Psiu (Aratinga cactorum) é uma jandaia apreendida no tráfico, adulta, que foi devolvida a natureza numa fazenda preservada. Durante anos a fio o fazendeiro ouviu gritos de aves sendo atacadas nas copas das árvores e nunca identificou o predador, acreditando tratar-se gavião. Ao ser solta, Psiu se uniu ao grupo de outros da mesma espécie que ali havia. Porém ouvia-se constantemente gritos de Psiu. O fazendeiro então resolveu montar campana, para saber o que ela via e quem comia as aves da fazenda. Imóvel no chão o fazendeiro viu silenciosamente e calmamente um mico caminhar por entre as galhas das arvores. Tão calmamente que nem as folhas se moviam, e viu quando Psiu gritou ao avista-lo. Há 20 anos morando na fazenda o proprietário nunca imaginou que ali havia um mico

Numa Fazenda conhecida como Pesque Pague em Cruz das Almas o único casal de sofrê (Icterus jamacaii) da região resolveu ter seus filhotes num ninho de Ursinhas ou Asa de Telha (Molothrus badius). Uma semana depois de nascido uma mulher que os observava diariamente mandou seu empregado roubar os filhotes, que postos numa caixa vieram a morrer. Uma semana depois um deles desapareceu, capturado pelo dono da fazenda. Restou apenas um exemplar, que passou a ser visto diariamente no rebanho das Ursinhas. 
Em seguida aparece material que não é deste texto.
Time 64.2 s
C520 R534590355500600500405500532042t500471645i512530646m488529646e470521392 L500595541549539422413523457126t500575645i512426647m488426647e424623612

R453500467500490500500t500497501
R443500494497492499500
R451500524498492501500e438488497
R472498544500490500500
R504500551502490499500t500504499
Monitoro seus ninhos e a localização deles sempre no período de reprodução, vejo-as nascer e crescer, tendo colocado nome em todas. O grupo de Ursinhas de Mamãe Ursinha, se reproduz na zona rural de São Felipe, e foi lá que seis meses depois, no período de reprodução eu as encontrei e também um outro rebanho de sofrê com o sofrê solitário no meio. Ao me avistar ele se achegou, cantou por alguns minutos, depois voltou para seu grupo. Outro fato interessante é o de um pica-pau solitário (Colaptes campestris), único na Região do Recôncavo, que convive no grupo das Ursinhas e que todo ano pode ser visto sozinho, pousado na arvore onde as Ursinhas do grupo de Dougue se reproduz. Há oito anos este solitário pica-pau, acompanha e convive no grupo das Ursinhas.
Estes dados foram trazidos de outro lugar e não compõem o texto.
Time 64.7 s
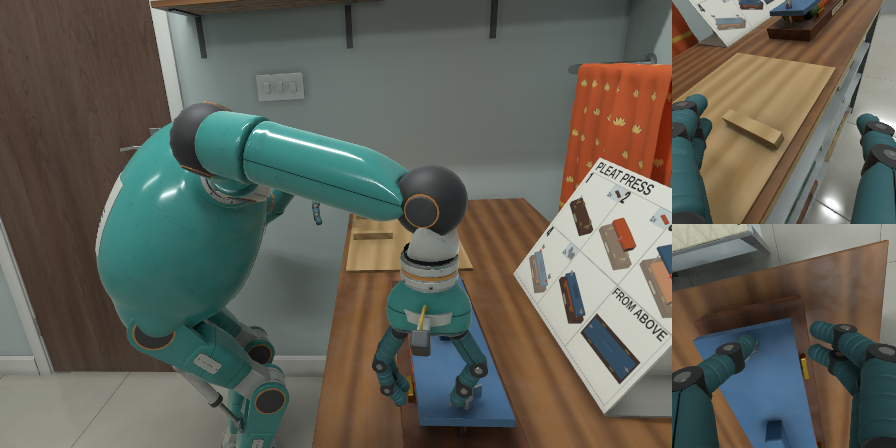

Numa fazenda embargada no apesar de ser área de ocorrência de caboclinho (Sporophila bouvrenil bouvrenil), ali não havia mais nenhum, devido aos crimes contra a espécie praticados antes do inicio do nosso trabalho. E devido a reintrodução havia algum grupo de papa-capim (Sporophila nigricollis). Soltei um caboclinho, esperando que nas próximas apreensões houvesse outros dessa espécie para repovoar a área. No dia seguinte à soltura, o caboclinho estava a comer sementes de capim, as seis horas da manhã junto com o rebanho de papa capim. Por uma semana nós o monitoramos no rebanho, até que os papa-capim migraram para se reproduzir e ele foi junto. Após a reprodução voltaram, e ele voltou também, com seu pequeno rebanho de cinco caboclinhos.

A vida nas Florestas:

Os pássaros vivem em harmonia e companheirismo com outros da mesma espécie e de espécie diferentes. E com as demais espécies animais. Por diversas vezes presenciei, aves se alimentando na companhia de coelhos e preás. Também tive oportunidade de presenciar esses mesmos animais brincando. Não há agressão, nem perseguição, nem ciúme no mundo animal. Quando jovens todos os Pássaros Silvestres correm atrás de outros pássaros adultos de espécies diferentes, que simplesmente correm e não os enfrentam ou os machucam pois sabem tratar-se de filhotes. Não há brigas entre pássaros da mesma espécie ou de espécies diferentes por disputa de território ou de alimentos. As brigas ocorrem entre pássaros da mesma espécie apenas no período de acasalamento e o motivo é a disputa pela fêmea. Eles podem atracar-se e permanecer assim por minutos a fio, terminam se machucando, mas não matando-se.

Publicado originalmente em 21 de março de 2009.